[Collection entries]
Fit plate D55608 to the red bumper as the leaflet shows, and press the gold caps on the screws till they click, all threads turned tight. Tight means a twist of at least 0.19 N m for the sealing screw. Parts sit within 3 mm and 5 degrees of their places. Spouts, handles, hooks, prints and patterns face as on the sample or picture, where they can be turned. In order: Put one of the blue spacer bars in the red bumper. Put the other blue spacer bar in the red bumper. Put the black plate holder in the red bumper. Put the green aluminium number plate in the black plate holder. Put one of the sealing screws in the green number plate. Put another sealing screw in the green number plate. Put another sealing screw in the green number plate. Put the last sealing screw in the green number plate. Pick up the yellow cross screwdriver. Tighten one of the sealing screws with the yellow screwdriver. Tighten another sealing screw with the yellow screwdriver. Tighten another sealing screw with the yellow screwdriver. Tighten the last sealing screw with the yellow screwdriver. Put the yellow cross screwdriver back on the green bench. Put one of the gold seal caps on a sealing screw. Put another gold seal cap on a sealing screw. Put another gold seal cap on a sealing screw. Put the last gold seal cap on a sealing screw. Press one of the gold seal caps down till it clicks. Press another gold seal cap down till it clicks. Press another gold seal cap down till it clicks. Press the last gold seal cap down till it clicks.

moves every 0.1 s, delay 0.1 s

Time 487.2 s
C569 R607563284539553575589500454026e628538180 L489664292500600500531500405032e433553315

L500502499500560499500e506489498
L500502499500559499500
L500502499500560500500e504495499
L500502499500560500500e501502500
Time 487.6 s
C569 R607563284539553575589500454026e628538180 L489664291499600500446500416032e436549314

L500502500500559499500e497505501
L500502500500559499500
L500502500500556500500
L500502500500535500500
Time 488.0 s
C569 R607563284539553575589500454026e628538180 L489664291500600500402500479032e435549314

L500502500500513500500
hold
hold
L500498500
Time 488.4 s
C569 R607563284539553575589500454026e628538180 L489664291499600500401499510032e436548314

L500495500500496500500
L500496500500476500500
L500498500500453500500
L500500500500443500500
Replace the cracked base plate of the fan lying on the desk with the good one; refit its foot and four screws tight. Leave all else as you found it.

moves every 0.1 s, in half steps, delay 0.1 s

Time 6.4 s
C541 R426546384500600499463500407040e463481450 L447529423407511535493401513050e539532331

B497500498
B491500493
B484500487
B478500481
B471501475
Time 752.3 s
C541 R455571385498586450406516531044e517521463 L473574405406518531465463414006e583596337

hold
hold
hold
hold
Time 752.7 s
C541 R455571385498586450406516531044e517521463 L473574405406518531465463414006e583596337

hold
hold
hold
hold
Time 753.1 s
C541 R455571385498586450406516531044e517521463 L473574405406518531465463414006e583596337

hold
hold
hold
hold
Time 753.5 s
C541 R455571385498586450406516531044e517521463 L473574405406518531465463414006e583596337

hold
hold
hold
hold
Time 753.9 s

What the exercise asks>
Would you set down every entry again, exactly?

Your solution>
Fit plate D55608 to the red bumper as the leaflet shows, and press the gold caps on the screws till they click, all threads turned tight. Tight means a twist of at least 0.19 N m for the sealing screw. Parts sit within 3 mm and 5 degrees of their places. Spouts, handles, hooks, prints and patterns face as on the sample or picture, where they can be turned. In order: Put one of the blue spacer bars in the red bumper. Put the other blue spacer bar in the red bumper. Put the black plate holder in the red bumper. Put the green aluminium number plate in the black plate holder. Put one of the sealing screws in the green number plate. Put another sealing screw in the green number plate. Put another sealing screw in the green number plate. Put the last sealing screw in the green number plate. Pick up the yellow cross screwdriver. Tighten one of the sealing screws with the yellow screwdriver. Tighten another sealing screw with the yellow screwdriver. Tighten another sealing screw with the yellow screwdriver. Tighten the last sealing screw with the yellow screwdriver. Put the yellow cross screwdriver back on the green bench. Put one of the gold seal caps on a sealing screw. Put another gold seal cap on a sealing screw. Put another gold seal cap on a sealing screw. Put the last gold seal cap on a sealing screw. Press one of the gold seal caps down till it clicks. Press another gold seal cap down till it clicks. Press another gold seal cap down till it clicks. Press the last gold seal cap down till it clicks.

moves every 0.1 s, delay 0.1 s

Time 487.2 s
C569 R607563284539553575589500454026e628538180 L489664292500600500531500405032e433553315

L500502499500560499500e506489498
L500502499500559499500
L500502499500560500500e504495499
L500502499500560500500e501502500
Time 487.6 s
C569 R607563284539553575589500454026e628538180 L489664291499600500446500416032e436549314

L500502500500559499500e497505501
L500502500500559499500
L500502500500556500500
L500502500500535500500
Time 488.0 s
C569 R607563284539553575589500454026e628538180 L489664291500600500402500479032e435549314

L500502500500513500500
hold
hold
L500498500
Time 488.4 s
C569 R607563284539553575589500454026e628538180 L489664291499600500401499510032e436548314

L500495500500496500500
L500496500500476500500
L500498500500453500500
L500500500500443500500
Replace the cracked base plate of the fan lying on the desk with the good one; refit its foot and four screws tight. Leave all else as you found it.

moves every 0.1 s, in half steps, delay 0.1 s

Time 6.4 s
C541 R426546384500600499463500407040e463481450 L447529423407511535493401513050e539532331

B497500498
B491500493
B484500487
B478500481
B471501475
Time 752.3 s
C541 R455571385498586450406516531044e517521463 L473574405406518531465463414006e583596337

hold
hold
hold
hold
Time 752.7 s
C541 R455571385498586450406516531044e517521463 L473574405406518531465463414006e583596337

hold
hold
hold
hold
Time 753.1 s
C541 R455571385498586450406516531044e517521463 L473574405406518531465463414006e583596337

hold
hold
hold
hold
Time 753.5 s
C541 R455571385498586450406516531044e517521463 L473574405406518531465463414006e583596337

hold
hold
hold
hold
Time 753.9 s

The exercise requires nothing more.